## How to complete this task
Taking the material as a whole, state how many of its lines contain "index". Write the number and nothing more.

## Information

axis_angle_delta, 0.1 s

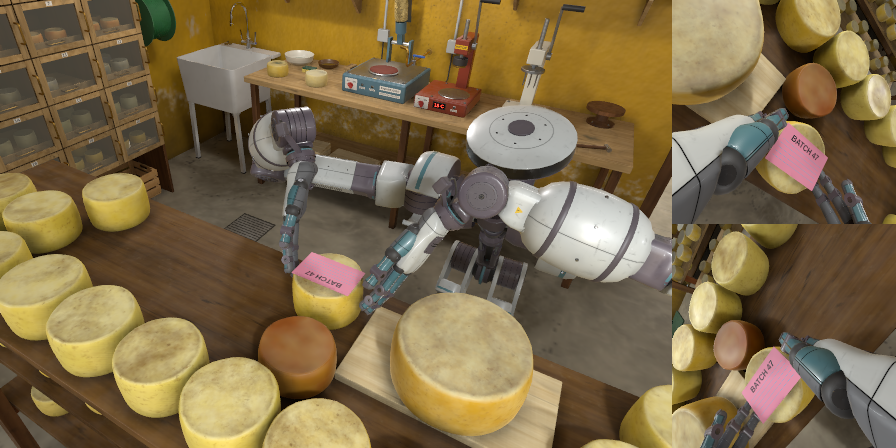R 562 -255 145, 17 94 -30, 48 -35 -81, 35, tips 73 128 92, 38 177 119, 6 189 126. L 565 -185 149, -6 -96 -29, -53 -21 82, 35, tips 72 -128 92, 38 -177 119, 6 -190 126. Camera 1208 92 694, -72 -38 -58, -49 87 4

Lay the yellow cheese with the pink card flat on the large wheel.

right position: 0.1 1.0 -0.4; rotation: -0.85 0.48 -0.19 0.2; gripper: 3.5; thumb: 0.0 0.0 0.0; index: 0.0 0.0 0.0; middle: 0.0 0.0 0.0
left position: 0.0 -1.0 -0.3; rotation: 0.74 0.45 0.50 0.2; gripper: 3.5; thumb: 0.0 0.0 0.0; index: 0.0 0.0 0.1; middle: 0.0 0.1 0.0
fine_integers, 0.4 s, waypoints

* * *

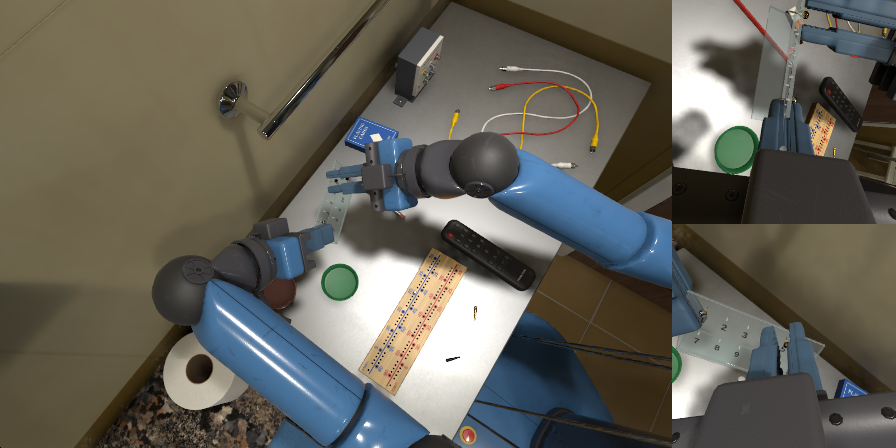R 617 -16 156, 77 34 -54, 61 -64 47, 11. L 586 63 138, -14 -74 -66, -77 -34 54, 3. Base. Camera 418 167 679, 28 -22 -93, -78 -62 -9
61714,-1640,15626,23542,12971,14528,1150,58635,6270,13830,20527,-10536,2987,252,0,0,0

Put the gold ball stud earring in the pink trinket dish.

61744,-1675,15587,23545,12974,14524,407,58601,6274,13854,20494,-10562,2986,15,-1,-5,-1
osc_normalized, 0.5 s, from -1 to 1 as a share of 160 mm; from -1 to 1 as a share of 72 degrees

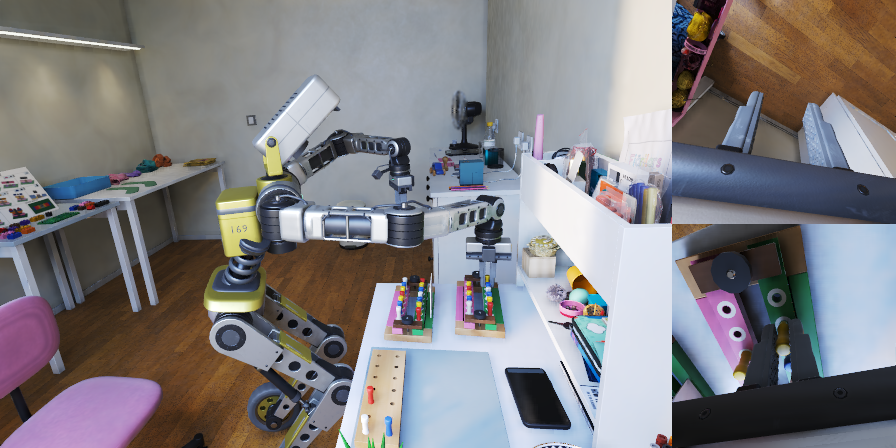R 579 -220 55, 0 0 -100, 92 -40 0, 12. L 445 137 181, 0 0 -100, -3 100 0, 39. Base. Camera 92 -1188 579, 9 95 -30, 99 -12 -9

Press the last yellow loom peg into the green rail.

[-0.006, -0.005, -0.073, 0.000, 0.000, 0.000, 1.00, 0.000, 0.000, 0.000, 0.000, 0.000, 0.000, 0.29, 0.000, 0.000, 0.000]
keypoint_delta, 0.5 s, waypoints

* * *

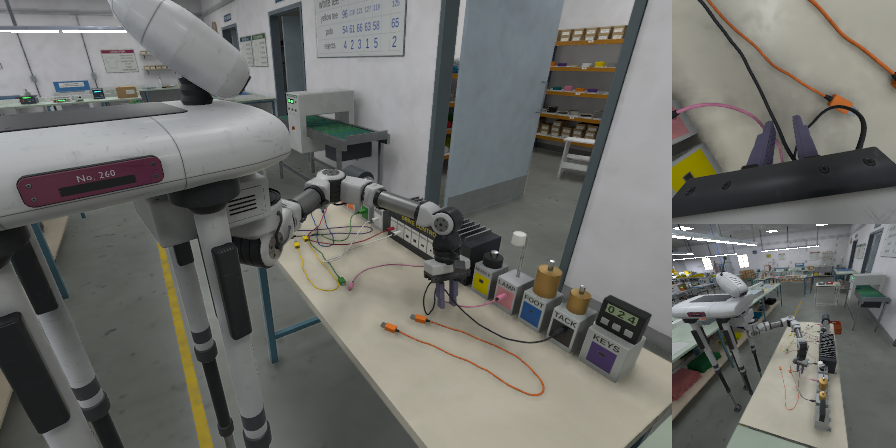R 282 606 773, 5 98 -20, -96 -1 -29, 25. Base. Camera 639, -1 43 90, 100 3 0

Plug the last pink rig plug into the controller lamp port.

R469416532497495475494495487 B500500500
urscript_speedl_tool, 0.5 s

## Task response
2